| Redskins litigants win support from psychologists,
justice advocates
By Rob Capriccioso
Story Published: Oct 27, 2009
WASHINGTON – Native American plaintiffs suing to end the trademark of
the controversial Redskins National Football League team have gained new
support from legal experts, social justice advocates and child
psychologists.
One notable amicus brief to the plaintiffs’ September U.S. Supreme Court
petition was filed in mid-October by a group of renowned researchers in
the social sciences fields, including experts in the areas of
stereotyping, prejudice and discrimination.
Based on scholarly evidence, the experts told the court there is
“extensive and pervasive” public harm caused by the continued use of
Indian mascots in professional sports.
“Social science research shows that the use of ethnic slurs like
‘redskin’ perpetuates harmful stereotypes and leads to discrimination,”
the authors of the brief wrote.
Many of the researchers work at the top universities in the country.
Tribal citizens have long noted that the “redskins” term has
historically been used as a derogatory reference to American Indians, in
a similar way that the word “nigger” has been wrongly used toward
blacks.
Historically, the word “redskins” was also used by the U.S. government
as a way to refer to bounties it placed on scalped Indian heads,
according to historians and legal experts.
The psychology scholars added that the affects of American Indian sports
mascots are especially harmful to Native youth, tending to lower the
self-esteem of Indian children and young adults.
Along those lines, they cited studies showing that exposure to Indian
sports mascots depress the self-esteem and feelings of community worth
and limit the aspirations of Native high school and college students.
The psychologists’ arguments weren’t the only new unique avenue of
support.
A group of social justice advocacy experts also added an amicus brief in
mid-October that said the Redskins trademark sets back progress and
equality in American society.
“The social justice interests involved in this case go far beyond Native
Americans.
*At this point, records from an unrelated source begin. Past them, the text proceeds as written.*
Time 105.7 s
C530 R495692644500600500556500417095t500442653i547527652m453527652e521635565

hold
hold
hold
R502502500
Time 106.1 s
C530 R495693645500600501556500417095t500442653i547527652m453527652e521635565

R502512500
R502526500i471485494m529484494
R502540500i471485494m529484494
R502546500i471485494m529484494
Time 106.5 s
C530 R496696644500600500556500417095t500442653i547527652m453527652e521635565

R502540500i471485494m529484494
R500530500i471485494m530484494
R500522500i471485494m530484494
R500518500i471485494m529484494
Either a trademark is disparaging or it is not. And if it is,
it should not enjoy the perpetual protections of the United States
government.”
They went on to make the case that the Redskins trademark is
disparaging, and they noted, too, that numerous schools and other groups
have removed offensive Native American team names in recent years.
A third amicus brief filed in October came from the National Congress of
American Indians and several other Indian advocacy organizations.
The group said the Redskins’ trademark is disparaging not only to
petitioners individually, but to all Native American people and should
never have been registered.
All the support stems from a September legal petition filed by a group
of Native Americans who asked the U.S. Supreme Court to hear their case
calling for an end to the trademark of the Redskins team name and logo.
The petition requested that the high court review a lower court decision
that sided against the Native Americans based on a statute of
limitations-based legal concept known as laches – which the petition
asserts is not applicable in this case.
It argued, too, that there is precedent for overturning the lower
court’s statute of limitations-based decision, including a Third Circuit
decision made by Samuel A. Alito, a current justice on the high court.
While laches makes for an interesting legal argument for lawyers and
judges to ponder, it doesn’t necessarily resound on an emotional level,
some legal experts have said.
The amicus briefs help fill that gap.
Richard Guest, a legal expert with the Native American Rights Fund, said
the multi-pronged support briefs create more ways for the public to
understand the arguments of the Indian plaintiffs.
“It becomes not just a legal argument, but a moral and psychological
one, too.”
Philip Mause, a lawyer for the plaintiffs, said the briefs are
persuasive.
“The psychology professors’ brief goes into an issue that we are
learning more and more about: The harm to young American Indians
involving mascots,” said Mause, a partner at Drinker Biddle & Reath in
D.C.
“It’s new information and an important new development. It’s very
helpful.”
He said all the briefs add to the debate and help strengthen the
plaintiffs’ case.
Still, Mause noted, the Supreme Court chooses to hear very few cases, so
it’s an “uphill battle.”
In a reply brief to the plaintiffs’ petition to the high court, the
Redskins lawyers argued that laches is applicable.